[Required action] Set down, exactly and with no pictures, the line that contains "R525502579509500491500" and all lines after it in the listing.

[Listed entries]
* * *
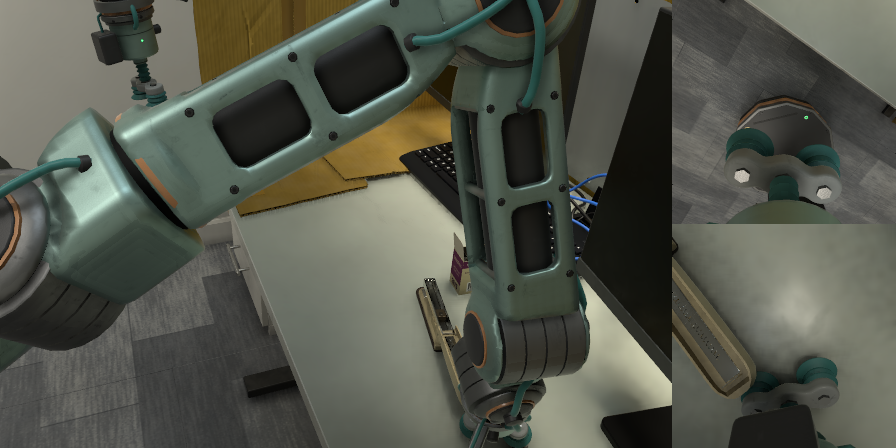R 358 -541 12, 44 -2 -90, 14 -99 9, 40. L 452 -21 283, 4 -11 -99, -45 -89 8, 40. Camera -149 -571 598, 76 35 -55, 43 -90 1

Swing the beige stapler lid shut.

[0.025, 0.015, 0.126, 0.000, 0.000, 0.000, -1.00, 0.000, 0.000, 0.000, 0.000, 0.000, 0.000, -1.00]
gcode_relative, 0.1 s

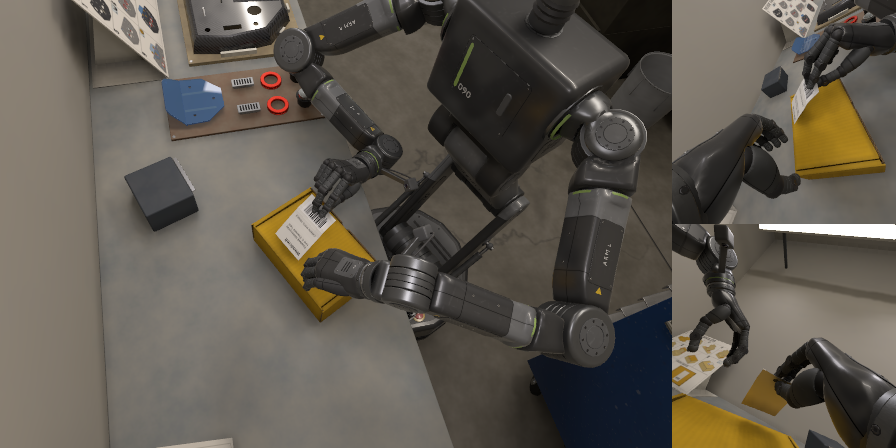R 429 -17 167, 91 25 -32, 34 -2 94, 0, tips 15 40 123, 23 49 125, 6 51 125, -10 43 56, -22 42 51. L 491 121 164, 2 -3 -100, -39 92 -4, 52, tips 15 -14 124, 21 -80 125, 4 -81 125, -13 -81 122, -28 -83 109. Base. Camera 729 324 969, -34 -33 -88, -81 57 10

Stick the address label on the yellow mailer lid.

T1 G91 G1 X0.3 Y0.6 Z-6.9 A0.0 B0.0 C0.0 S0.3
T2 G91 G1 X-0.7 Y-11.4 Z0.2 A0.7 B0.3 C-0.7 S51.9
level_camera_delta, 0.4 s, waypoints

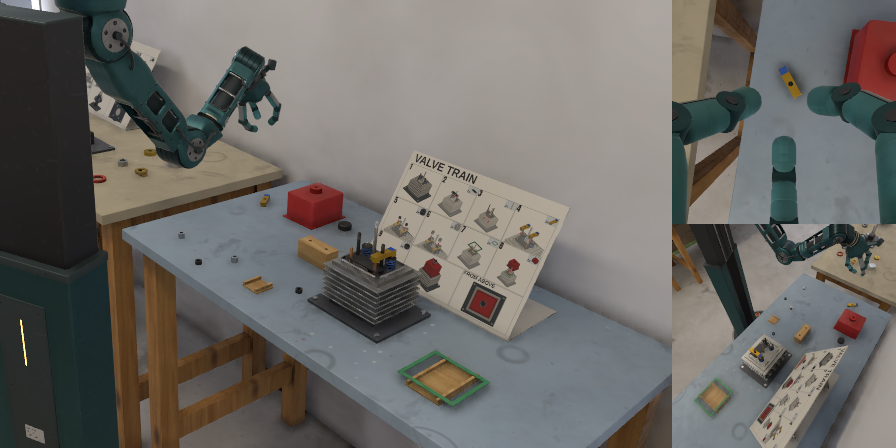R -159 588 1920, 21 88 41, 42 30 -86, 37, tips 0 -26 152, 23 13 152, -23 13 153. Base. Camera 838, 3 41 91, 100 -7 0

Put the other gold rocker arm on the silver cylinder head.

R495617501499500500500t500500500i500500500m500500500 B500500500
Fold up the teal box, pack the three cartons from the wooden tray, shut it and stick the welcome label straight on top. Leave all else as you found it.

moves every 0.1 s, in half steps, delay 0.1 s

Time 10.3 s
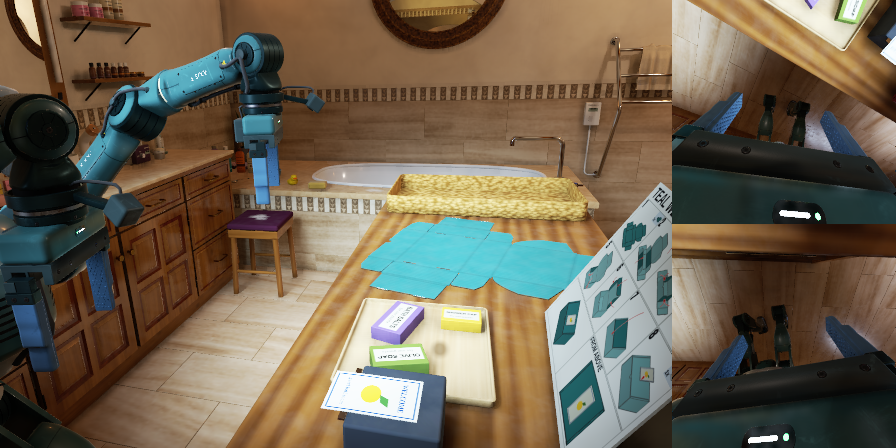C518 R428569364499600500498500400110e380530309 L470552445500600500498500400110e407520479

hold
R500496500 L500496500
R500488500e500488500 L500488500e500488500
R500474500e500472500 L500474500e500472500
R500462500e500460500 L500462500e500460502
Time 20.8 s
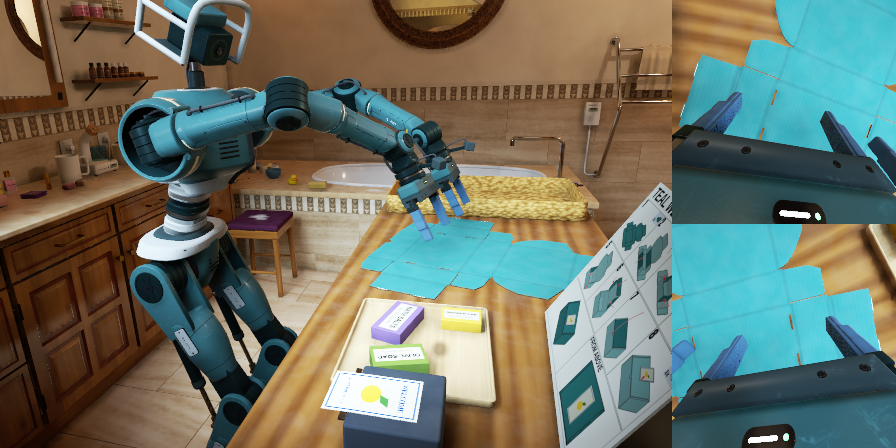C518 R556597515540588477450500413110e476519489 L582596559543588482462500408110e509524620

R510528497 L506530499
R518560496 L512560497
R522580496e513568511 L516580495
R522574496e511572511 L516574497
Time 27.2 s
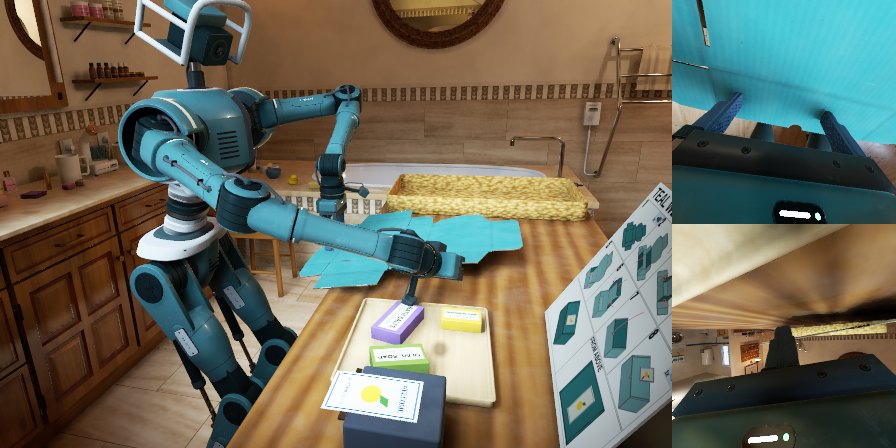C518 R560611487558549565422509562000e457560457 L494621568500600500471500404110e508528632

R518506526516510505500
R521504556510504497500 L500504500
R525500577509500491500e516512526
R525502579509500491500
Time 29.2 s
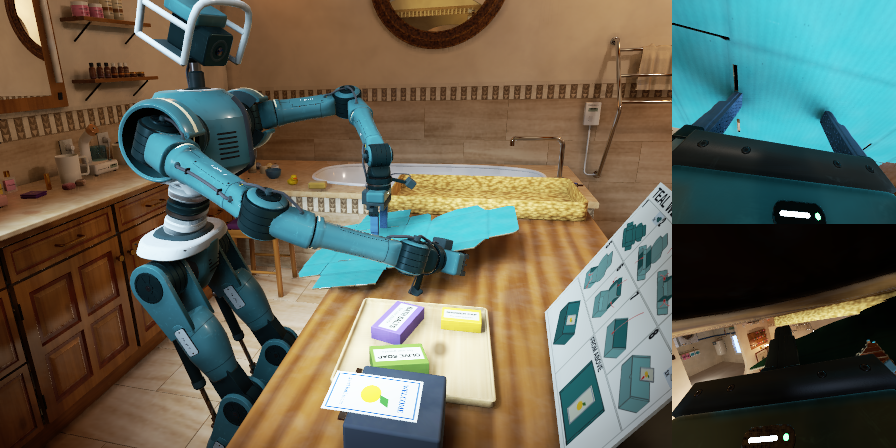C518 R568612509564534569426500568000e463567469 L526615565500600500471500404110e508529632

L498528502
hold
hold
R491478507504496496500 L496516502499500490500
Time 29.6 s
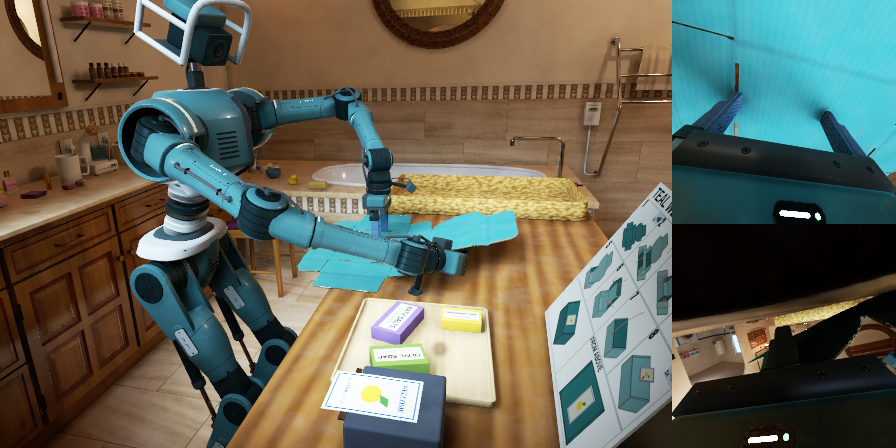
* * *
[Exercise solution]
R525502579509500491500
Time 29.2 s
C518 R568612509564534569426500568000e463567469 L526615565500600500471500404110e508529632

L498528502
hold
hold
R491478507504496496500 L496516502499500490500
Time 29.6 s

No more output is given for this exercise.